Phyllis Davis considered Port Arthur, Texas, her hometown. Growing up, Davis and her family lived in her parents’ mortuary business, in their home on the second floor. Davis recalled that when a funeral service was being held, the Davis children had to be very quiet on the second floor. After graduating in 1958 from Nederland High School, Davis attended Lamar University. After working as a secretary and as a flight attendant for Continental Airlines, she moved to Los Angeles in 1965. While in Los Angeles, Davis attended acting classes at the Pasadena Playhouse.

==Career==

Davis's feature films include The Big Bounce (1969), Russ Meyer's Beyond the Valley of the Dolls (1970), Sweet Sugar (1972), Terminal Island (1973), The Day of the Dolphin (1973), The Choirboys (1977), The Wild Women of Chastity Gulch (1982), and Guns (1990). And, in 1975, she played Scarlett O'Hara, the character originally played by Vivien Leigh in the 1939 movie Gone With the Wind, in Train Ride to Hollywood, a pop musical starring the R&B band Bloodstone. Davis explained that the movie was "all a dream sequence," as the storyline involves Bloodstone singer Harry Williams losing consciousness from a head injury and dreaming that he and his bandmates are on a train bound for Los Angeles with famous actors and characters from Old Hollywood's Golden Age. "I played Scarlett O'Hara and had a ball," Davis remembered.

Davis appeared in guest roles on the prime-time series Love, American Style (1969) for five seasons. She also appeared in television series such as Knight Rider, in which she played the villainous Tanya Walker in the pilot, "Knight of the Phoenix". Davis also had guest roles in Magnum, P.I., The Love Boat, Fantasy Island, and The Wild Wild West. She was in an episode of Adam-12 titled "You Blew It" in 1969. She was also a Match Game panelist on occasion and, during her tenure on ABC's Vega$, appeared on a Battle of the Network Stars special.

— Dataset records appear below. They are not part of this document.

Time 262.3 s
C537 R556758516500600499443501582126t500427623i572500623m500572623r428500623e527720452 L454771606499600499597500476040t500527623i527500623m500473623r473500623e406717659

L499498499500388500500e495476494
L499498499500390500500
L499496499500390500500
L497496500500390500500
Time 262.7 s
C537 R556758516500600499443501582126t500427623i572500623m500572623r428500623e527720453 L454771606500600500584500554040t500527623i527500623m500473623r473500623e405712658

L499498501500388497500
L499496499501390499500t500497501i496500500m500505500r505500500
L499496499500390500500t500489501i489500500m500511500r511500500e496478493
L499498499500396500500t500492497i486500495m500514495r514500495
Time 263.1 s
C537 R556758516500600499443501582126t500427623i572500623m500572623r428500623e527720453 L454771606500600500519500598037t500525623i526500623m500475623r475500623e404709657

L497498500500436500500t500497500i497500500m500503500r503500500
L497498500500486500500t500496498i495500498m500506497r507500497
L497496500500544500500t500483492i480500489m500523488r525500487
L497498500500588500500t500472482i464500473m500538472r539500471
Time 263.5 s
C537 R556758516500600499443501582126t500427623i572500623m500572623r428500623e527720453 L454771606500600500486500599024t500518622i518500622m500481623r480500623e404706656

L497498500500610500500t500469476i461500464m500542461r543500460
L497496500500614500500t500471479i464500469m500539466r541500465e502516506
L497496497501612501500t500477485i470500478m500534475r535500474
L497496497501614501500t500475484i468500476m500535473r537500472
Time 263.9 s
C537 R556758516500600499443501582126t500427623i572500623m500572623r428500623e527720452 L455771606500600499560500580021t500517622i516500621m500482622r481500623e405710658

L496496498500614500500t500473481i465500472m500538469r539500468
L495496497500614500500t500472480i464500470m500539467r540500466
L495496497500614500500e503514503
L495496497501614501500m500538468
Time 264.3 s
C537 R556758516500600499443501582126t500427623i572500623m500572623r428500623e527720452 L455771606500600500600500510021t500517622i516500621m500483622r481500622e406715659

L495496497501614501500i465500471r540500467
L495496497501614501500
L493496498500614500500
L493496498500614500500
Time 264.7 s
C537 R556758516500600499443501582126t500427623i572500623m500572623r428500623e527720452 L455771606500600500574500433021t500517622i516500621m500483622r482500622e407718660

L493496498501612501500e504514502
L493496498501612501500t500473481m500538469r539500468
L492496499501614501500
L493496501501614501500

Davis was probably best known as a co-star on the ABC prime-time series Vega$ from 1978 to 1981, alongside series star Robert Urich. Davis appeared in all 69 episodes. Davis's character, Beatrice Travis, worked for Dan Tanna, the Las Vegas-based private investigator played by Urich. Her role was working as Tanna's very smart secretary and girl Friday in the Las Vegas crime drama.